The economic domain of the relationship is also not very encouraging. It is akin to a baby in an incubator. Most of the bilateral agreements on economic arena are mainly government to government, confined mostly to the areas of arms and armaments and currently nuclear energy, with least participation from private companies. It clearly brings forth lack of a conducive atmosphere in India and Russia to attract mega industrial houses to invest in both the countries. It is but the dismal scenario that the bilateral trade currently stands at slightly over $10 billion, much lesser than the bilateral trade of either of the countries with any major player in the world. The business environment needs to be built up by easing visa restrictions, providing tax concessions, security to business enterprises, and also ensuring a level playing field to these companies. The policy makers from the both countries must be proactive in this regard. It is good that there are positive outcomes in the areas such as diamond and pharmaceuticals, but these can not sufficient in the context of these two giant economies, two major poles in the evolving international politics. 

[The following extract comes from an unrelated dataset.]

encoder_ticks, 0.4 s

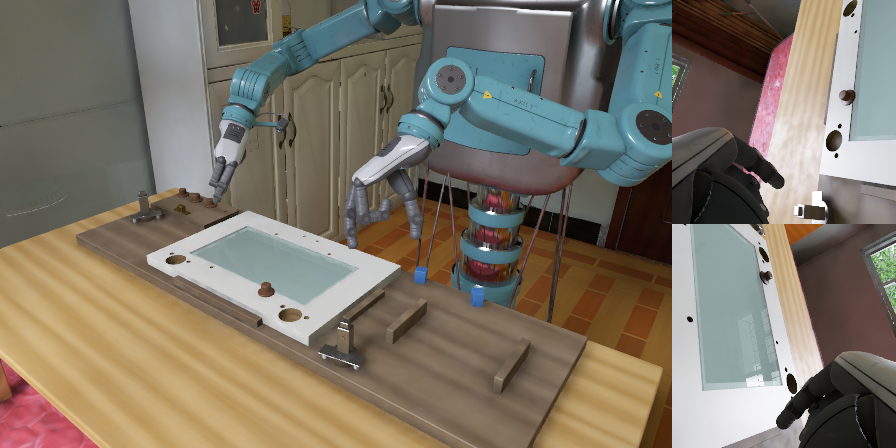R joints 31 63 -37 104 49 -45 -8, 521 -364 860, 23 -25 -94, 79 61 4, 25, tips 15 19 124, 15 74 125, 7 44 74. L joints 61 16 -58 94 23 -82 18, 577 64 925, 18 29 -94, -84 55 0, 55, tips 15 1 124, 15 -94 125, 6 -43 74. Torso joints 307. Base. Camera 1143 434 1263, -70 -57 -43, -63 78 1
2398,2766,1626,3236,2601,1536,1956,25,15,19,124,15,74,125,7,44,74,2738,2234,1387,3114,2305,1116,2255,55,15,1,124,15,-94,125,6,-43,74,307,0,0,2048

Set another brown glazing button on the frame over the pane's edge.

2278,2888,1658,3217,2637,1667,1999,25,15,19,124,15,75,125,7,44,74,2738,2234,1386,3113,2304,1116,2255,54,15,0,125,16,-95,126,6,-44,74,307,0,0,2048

It may also be comforting that both the countries coordinate their positions on various international issues such as Syria, Middle East, Afghanistan, extremism and terrorism, and are members of various crucial international bodies such as BRICS and G-20, but these may not be sufficient guarantor of a stable bilateral relationship unless the economic content of strategic partnership match the political content. 

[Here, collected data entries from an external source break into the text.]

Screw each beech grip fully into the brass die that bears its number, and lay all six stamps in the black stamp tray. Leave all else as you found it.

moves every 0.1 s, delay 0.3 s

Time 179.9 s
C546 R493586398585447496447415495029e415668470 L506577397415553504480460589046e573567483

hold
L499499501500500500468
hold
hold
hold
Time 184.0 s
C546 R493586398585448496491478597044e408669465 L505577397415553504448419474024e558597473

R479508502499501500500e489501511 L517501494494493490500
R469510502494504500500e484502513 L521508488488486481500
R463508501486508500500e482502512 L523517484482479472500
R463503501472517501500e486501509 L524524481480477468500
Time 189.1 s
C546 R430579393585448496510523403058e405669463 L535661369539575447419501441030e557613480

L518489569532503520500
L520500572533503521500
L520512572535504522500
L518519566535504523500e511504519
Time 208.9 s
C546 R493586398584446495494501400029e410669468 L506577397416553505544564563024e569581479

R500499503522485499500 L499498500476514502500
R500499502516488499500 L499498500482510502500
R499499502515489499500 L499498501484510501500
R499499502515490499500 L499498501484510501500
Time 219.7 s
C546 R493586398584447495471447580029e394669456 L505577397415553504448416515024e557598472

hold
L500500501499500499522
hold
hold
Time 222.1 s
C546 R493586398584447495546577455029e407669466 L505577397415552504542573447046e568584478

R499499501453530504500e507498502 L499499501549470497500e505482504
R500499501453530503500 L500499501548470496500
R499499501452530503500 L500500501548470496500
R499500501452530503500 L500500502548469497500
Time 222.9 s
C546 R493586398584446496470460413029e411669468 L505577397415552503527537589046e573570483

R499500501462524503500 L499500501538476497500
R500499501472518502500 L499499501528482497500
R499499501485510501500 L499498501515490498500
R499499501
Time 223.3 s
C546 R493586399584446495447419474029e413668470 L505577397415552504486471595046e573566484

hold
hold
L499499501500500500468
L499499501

It also needs a lot of soul searching why the Putin visit was not covered widely by Indian media. What could have been the response of the media had the leader been from another country such as the US or the UK? The argument that the Delhi gang rape case overshadowed the visit does not hold much ground. Instead, the poor coverage of the visit reflects something unwholesome in the bilateral relations. Why could the Indian leadership not gear the media and policy making apparatus to give requisite focus to the visit? There are differences undoubtedly, but the differences are to be overcome in the summit meetings. 

Can the Putin visit be termed a failure? Not exactly. But it reminds that such summit meetings, which take place once a year and consume lot of diplomatic energy and amount to significant churning of policy making mechanisms, can be better utilised in terms of sorting out differences and build further on the existing content. These opportunities need not to be fizzled out. There is no doubt that the visit witnessed many crucial agreements, along with joint resolve to continue the strategic partnership, but it is time to add some lasting flesh and bone to this skeleton of strategic partnership. 

Dr Debidatta Aurobinda Mahapatra is an Indian commentator. His areas of interests include India-Russia relations, conflict and peace, and strategic aspects of Eurasian politics.